Лишь в небе тянулась вереница грифов, санитаров пустыни, голошеих, как считалось, из-за того, что питаются падалью.
С некоторых пор Сухов ненавидел этих птиц. Это случилось с ним после одного из жестоких боев. Накануне он был временно назначен, по причине больших потерь в личном составе, помощником командира взвода. Сухов должен был погибнуть наверняка, но самым непостижимым образом остался в живых. Дело в том, что в самом начале рокового сражения он был расстрелян своим командиром Макхамовым. Эту фамилию Федор Сухов с благодарностью запомнил на всю жизнь…
Тогда, за минуту до решающего штурма, противоборствующие стороны расположились на местности следующим образом: банда басмачей залегла в балке между барханными грядами, ожидая атаки красноармейцев. Красноармейцы же, скопившись по другую сторону гряды, замерли в седлах, ожидая команды. Взводный Макхамов, самолюбивый и вспыльчивый командир, недавно присланный в их эскадрон, решил брать банду в лоб, по-кавалерийски, на полном скаку. Все бы ничего, но у Сухова вызывала подозрение полуразвалившаяся гробница на возвышении сбоку. Гробница казалась ему какой-то неуместной на этом возвышении, как-то не вписывалась в общий пейзаж.

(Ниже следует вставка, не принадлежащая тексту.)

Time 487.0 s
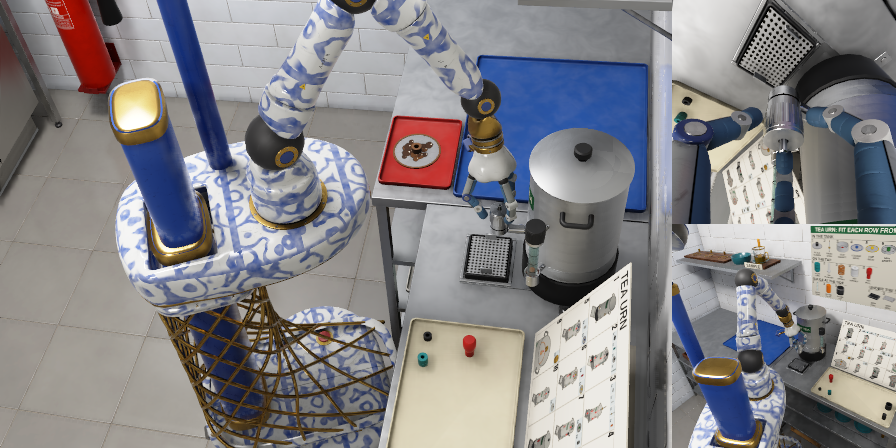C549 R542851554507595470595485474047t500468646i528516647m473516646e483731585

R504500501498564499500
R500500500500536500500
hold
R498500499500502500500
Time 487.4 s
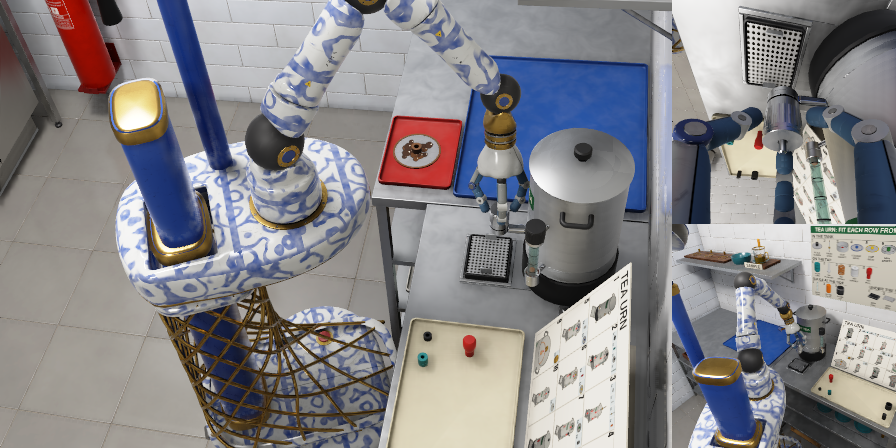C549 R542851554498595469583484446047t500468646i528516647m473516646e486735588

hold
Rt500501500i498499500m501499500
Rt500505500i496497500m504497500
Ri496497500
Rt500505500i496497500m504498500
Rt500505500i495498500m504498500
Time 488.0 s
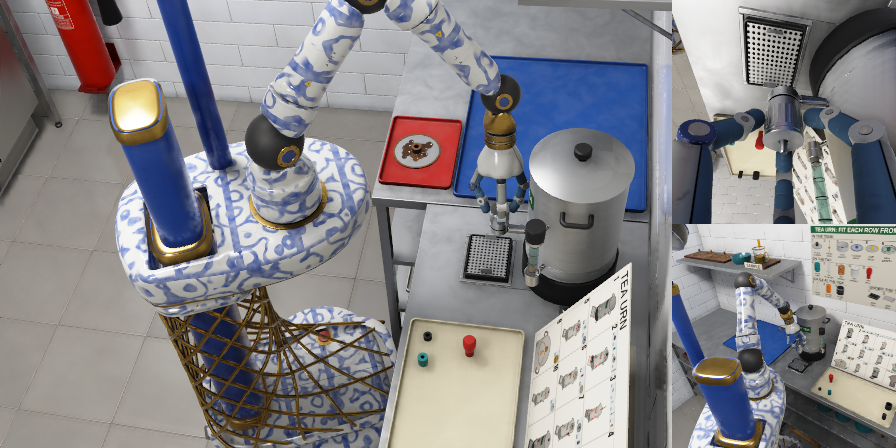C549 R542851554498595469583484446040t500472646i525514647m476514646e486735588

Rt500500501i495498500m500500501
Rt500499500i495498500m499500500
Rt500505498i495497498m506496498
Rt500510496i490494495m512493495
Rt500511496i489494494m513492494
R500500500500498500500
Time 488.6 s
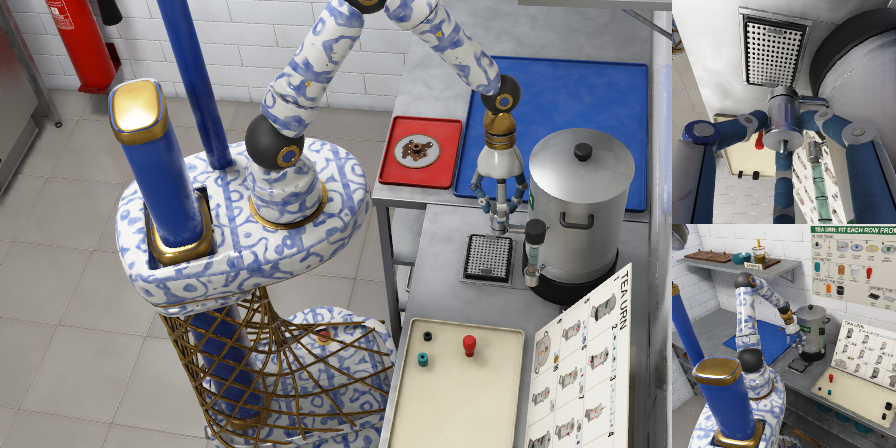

— Не нравится мне эта усыпальница, — сказал он командиру. — Я бы на их месте установил там пару пулеметов.
— Какие пулеметы?! — заорал на него Макхамов. — Нет там пулеметов. Мы сидим у них на хвосте уже десятые сутки! Брось, Сухов, херню пороть! Приказываю атаковать во фронт!
— Не горячись, Макхамов… — пытался возразить Сухов.
Но командир не дал ему договорить и, выхватив револьвер, сверкнул глазами.
— Я здесь командир и срывать атаку никому не позволю!.. А не то!.. — Он потряс револьвером перед Суховым.
— В лоб я не поведу людей!.. И тебе не дам! — категорически отрезал тот.
Взбешенный Макхамов как-то коротко взвыл и выстрелил ему в голову. Сухов, обливаясь кровью, свалился на песок.
— Так будет со всеми паникерами! — заявил Макхамов и, вскинув револьвер, завопил: — За мной! В атаку!!!
Взвод послушно рванул за ним напрямик…
Часа через два Сухов очнулся, потрогал спекшуюся кровь на лице — пуля чиркнула по виску, — убедился, что жив, пополз и скатился в ложбину, над которой кружили черные птицы.
Все красноармейцы полегли здесь, в ложбине. Все до единого, вместе с их лихим командиром Макхамовым. Как и предсказывал Сухов, они были скошены, пулеметами с гробницы.
Птицы рвали тела его товарищей по отряду, а он ничего не мог поделать, хотя наган был при нем: выстрелы по птицам выдали бы его присутствие. С тех пор Сухов проникся к голошеим санитарам пустыни ненавистью, в чем был категорически не прав, поскольку эти птицы были совершенно необходимым звеном в круговороте природы: без них бы немало погибло живого от беспощадной заразы.
При случае же он с удовольствием рассказывал о командире Макхамове, который «спас ему жизнь», как о человеке душевном и приятном, только излишне горячем, что на войне наказуемо, и с улыбкой добавлял в конце рассказа:
— А если бы он меня не расстрелял, так я бы погиб вместе со всеми ни за хрен…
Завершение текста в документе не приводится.